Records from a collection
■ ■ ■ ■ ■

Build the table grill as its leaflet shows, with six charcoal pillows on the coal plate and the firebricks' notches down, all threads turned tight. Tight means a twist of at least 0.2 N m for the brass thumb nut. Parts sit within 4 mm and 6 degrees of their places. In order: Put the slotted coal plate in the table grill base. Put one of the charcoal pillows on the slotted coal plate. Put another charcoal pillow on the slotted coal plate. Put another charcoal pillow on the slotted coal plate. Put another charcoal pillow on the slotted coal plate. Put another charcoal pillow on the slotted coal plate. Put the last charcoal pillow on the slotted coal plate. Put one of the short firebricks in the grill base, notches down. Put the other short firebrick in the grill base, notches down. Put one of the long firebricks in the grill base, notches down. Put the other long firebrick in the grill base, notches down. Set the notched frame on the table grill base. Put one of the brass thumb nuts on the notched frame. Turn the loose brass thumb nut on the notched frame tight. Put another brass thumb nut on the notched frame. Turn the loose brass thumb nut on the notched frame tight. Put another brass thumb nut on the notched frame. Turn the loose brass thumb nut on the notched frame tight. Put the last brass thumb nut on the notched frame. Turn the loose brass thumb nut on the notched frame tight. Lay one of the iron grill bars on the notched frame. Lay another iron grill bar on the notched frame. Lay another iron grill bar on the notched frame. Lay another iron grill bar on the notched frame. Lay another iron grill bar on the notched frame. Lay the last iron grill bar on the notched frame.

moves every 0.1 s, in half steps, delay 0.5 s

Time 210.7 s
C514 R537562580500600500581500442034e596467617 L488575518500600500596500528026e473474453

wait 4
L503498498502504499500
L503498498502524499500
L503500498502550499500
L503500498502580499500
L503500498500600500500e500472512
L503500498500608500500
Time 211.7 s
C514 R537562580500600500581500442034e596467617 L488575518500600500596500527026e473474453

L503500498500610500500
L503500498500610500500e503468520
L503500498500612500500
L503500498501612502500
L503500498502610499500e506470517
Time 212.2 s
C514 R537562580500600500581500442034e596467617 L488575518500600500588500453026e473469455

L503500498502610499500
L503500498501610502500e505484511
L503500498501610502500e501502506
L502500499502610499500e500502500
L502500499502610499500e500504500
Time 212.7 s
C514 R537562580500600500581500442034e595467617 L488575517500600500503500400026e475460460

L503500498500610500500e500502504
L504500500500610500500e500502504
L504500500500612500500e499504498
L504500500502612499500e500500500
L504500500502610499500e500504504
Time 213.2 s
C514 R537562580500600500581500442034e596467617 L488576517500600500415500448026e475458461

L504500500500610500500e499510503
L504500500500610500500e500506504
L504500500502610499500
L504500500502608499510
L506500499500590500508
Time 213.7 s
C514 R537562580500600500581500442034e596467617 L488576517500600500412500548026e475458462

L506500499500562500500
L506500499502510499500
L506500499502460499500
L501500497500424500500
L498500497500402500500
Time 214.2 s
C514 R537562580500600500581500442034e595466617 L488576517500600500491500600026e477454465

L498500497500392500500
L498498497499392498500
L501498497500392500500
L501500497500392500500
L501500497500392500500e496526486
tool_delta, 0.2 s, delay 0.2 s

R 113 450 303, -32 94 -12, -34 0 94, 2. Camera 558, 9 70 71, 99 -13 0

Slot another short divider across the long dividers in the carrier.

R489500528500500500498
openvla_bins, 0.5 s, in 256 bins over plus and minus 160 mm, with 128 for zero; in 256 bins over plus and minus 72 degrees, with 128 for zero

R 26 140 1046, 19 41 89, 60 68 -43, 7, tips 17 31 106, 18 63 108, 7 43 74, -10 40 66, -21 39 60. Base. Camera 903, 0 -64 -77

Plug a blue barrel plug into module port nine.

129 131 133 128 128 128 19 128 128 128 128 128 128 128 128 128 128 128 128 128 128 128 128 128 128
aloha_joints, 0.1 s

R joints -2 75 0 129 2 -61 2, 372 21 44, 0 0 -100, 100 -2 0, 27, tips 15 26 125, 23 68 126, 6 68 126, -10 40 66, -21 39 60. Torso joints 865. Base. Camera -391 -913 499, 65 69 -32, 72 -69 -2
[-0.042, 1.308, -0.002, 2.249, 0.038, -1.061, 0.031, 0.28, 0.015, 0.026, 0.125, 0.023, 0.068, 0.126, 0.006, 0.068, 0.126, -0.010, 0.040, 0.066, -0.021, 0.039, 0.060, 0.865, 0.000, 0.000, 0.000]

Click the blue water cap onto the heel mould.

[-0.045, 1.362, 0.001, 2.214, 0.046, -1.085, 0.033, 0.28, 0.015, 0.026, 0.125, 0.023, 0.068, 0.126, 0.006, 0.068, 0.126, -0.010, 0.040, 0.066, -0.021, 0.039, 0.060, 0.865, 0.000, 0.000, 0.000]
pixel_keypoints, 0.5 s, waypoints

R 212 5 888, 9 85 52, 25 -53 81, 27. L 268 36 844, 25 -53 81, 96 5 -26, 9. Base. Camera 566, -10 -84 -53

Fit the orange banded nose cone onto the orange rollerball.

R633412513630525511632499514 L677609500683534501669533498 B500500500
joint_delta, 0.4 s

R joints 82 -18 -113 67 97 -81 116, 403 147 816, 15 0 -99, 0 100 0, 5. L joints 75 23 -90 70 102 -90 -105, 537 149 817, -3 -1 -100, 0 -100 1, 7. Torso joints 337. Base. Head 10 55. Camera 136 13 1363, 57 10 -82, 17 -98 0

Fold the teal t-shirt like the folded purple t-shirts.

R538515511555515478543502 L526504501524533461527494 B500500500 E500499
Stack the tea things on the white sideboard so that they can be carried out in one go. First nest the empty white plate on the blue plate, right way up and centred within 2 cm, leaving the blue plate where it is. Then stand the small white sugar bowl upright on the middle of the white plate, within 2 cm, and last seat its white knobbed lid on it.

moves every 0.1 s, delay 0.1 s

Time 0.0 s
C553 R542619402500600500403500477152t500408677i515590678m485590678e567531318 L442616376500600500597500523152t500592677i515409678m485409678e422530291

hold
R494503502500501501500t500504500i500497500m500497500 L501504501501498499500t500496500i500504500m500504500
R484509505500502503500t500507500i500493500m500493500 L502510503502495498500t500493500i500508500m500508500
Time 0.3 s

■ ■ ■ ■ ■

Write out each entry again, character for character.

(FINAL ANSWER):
Build the table grill as its leaflet shows, with six charcoal pillows on the coal plate and the firebricks' notches down, all threads turned tight. Tight means a twist of at least 0.2 N m for the brass thumb nut. Parts sit within 4 mm and 6 degrees of their places. In order: Put the slotted coal plate in the table grill base. Put one of the charcoal pillows on the slotted coal plate. Put another charcoal pillow on the slotted coal plate. Put another charcoal pillow on the slotted coal plate. Put another charcoal pillow on the slotted coal plate. Put another charcoal pillow on the slotted coal plate. Put the last charcoal pillow on the slotted coal plate. Put one of the short firebricks in the grill base, notches down. Put the other short firebrick in the grill base, notches down. Put one of the long firebricks in the grill base, notches down. Put the other long firebrick in the grill base, notches down. Set the notched frame on the table grill base. Put one of the brass thumb nuts on the notched frame. Turn the loose brass thumb nut on the notched frame tight. Put another brass thumb nut on the notched frame. Turn the loose brass thumb nut on the notched frame tight. Put another brass thumb nut on the notched frame. Turn the loose brass thumb nut on the notched frame tight. Put the last brass thumb nut on the notched frame. Turn the loose brass thumb nut on the notched frame tight. Lay one of the iron grill bars on the notched frame. Lay another iron grill bar on the notched frame. Lay another iron grill bar on the notched frame. Lay another iron grill bar on the notched frame. Lay another iron grill bar on the notched frame. Lay the last iron grill bar on the notched frame.

moves every 0.1 s, in half steps, delay 0.5 s

Time 210.7 s
C514 R537562580500600500581500442034e596467617 L488575518500600500596500528026e473474453

wait 4
L503498498502504499500
L503498498502524499500
L503500498502550499500
L503500498502580499500
L503500498500600500500e500472512
L503500498500608500500
Time 211.7 s
C514 R537562580500600500581500442034e596467617 L488575518500600500596500527026e473474453

L503500498500610500500
L503500498500610500500e503468520
L503500498500612500500
L503500498501612502500
L503500498502610499500e506470517
Time 212.2 s
C514 R537562580500600500581500442034e596467617 L488575518500600500588500453026e473469455

L503500498502610499500
L503500498501610502500e505484511
L503500498501610502500e501502506
L502500499502610499500e500502500
L502500499502610499500e500504500
Time 212.7 s
C514 R537562580500600500581500442034e595467617 L488575517500600500503500400026e475460460

L503500498500610500500e500502504
L504500500500610500500e500502504
L504500500500612500500e499504498
L504500500502612499500e500500500
L504500500502610499500e500504504
Time 213.2 s
C514 R537562580500600500581500442034e596467617 L488576517500600500415500448026e475458461

L504500500500610500500e499510503
L504500500500610500500e500506504
L504500500502610499500
L504500500502608499510
L506500499500590500508
Time 213.7 s
C514 R537562580500600500581500442034e596467617 L488576517500600500412500548026e475458462

L506500499500562500500
L506500499502510499500
L506500499502460499500
L501500497500424500500
L498500497500402500500
Time 214.2 s
C514 R537562580500600500581500442034e595466617 L488576517500600500491500600026e477454465

L498500497500392500500
L498498497499392498500
L501498497500392500500
L501500497500392500500
L501500497500392500500e496526486
tool_delta, 0.2 s, delay 0.2 s

R 113 450 303, -32 94 -12, -34 0 94, 2. Camera 558, 9 70 71, 99 -13 0

Slot another short divider across the long dividers in the carrier.

R489500528500500500498
openvla_bins, 0.5 s, in 256 bins over plus and minus 160 mm, with 128 for zero; in 256 bins over plus and minus 72 degrees, with 128 for zero

R 26 140 1046, 19 41 89, 60 68 -43, 7, tips 17 31 106, 18 63 108, 7 43 74, -10 40 66, -21 39 60. Base. Camera 903, 0 -64 -77

Plug a blue barrel plug into module port nine.

129 131 133 128 128 128 19 128 128 128 128 128 128 128 128 128 128 128 128 128 128 128 128 128 128
aloha_joints, 0.1 s

R joints -2 75 0 129 2 -61 2, 372 21 44, 0 0 -100, 100 -2 0, 27, tips 15 26 125, 23 68 126, 6 68 126, -10 40 66, -21 39 60. Torso joints 865. Base. Camera -391 -913 499, 65 69 -32, 72 -69 -2
[-0.042, 1.308, -0.002, 2.249, 0.038, -1.061, 0.031, 0.28, 0.015, 0.026, 0.125, 0.023, 0.068, 0.126, 0.006, 0.068, 0.126, -0.010, 0.040, 0.066, -0.021, 0.039, 0.060, 0.865, 0.000, 0.000, 0.000]

Click the blue water cap onto the heel mould.

[-0.045, 1.362, 0.001, 2.214, 0.046, -1.085, 0.033, 0.28, 0.015, 0.026, 0.125, 0.023, 0.068, 0.126, 0.006, 0.068, 0.126, -0.010, 0.040, 0.066, -0.021, 0.039, 0.060, 0.865, 0.000, 0.000, 0.000]
pixel_keypoints, 0.5 s, waypoints

R 212 5 888, 9 85 52, 25 -53 81, 27. L 268 36 844, 25 -53 81, 96 5 -26, 9. Base. Camera 566, -10 -84 -53

Fit the orange banded nose cone onto the orange rollerball.

R633412513630525511632499514 L677609500683534501669533498 B500500500
joint_delta, 0.4 s

R joints 82 -18 -113 67 97 -81 116, 403 147 816, 15 0 -99, 0 100 0, 5. L joints 75 23 -90 70 102 -90 -105, 537 149 817, -3 -1 -100, 0 -100 1, 7. Torso joints 337. Base. Head 10 55. Camera 136 13 1363, 57 10 -82, 17 -98 0

Fold the teal t-shirt like the folded purple t-shirts.

R538515511555515478543502 L526504501524533461527494 B500500500 E500499
Stack the tea things on the white sideboard so that they can be carried out in one go. First nest the empty white plate on the blue plate, right way up and centred within 2 cm, leaving the blue plate where it is. Then stand the small white sugar bowl upright on the middle of the white plate, within 2 cm, and last seat its white knobbed lid on it.

moves every 0.1 s, delay 0.1 s

Time 0.0 s
C553 R542619402500600500403500477152t500408677i515590678m485590678e567531318 L442616376500600500597500523152t500592677i515409678m485409678e422530291

hold
R494503502500501501500t500504500i500497500m500497500 L501504501501498499500t500496500i500504500m500504500
R484509505500502503500t500507500i500493500m500493500 L502510503502495498500t500493500i500508500m500508500
Time 0.3 s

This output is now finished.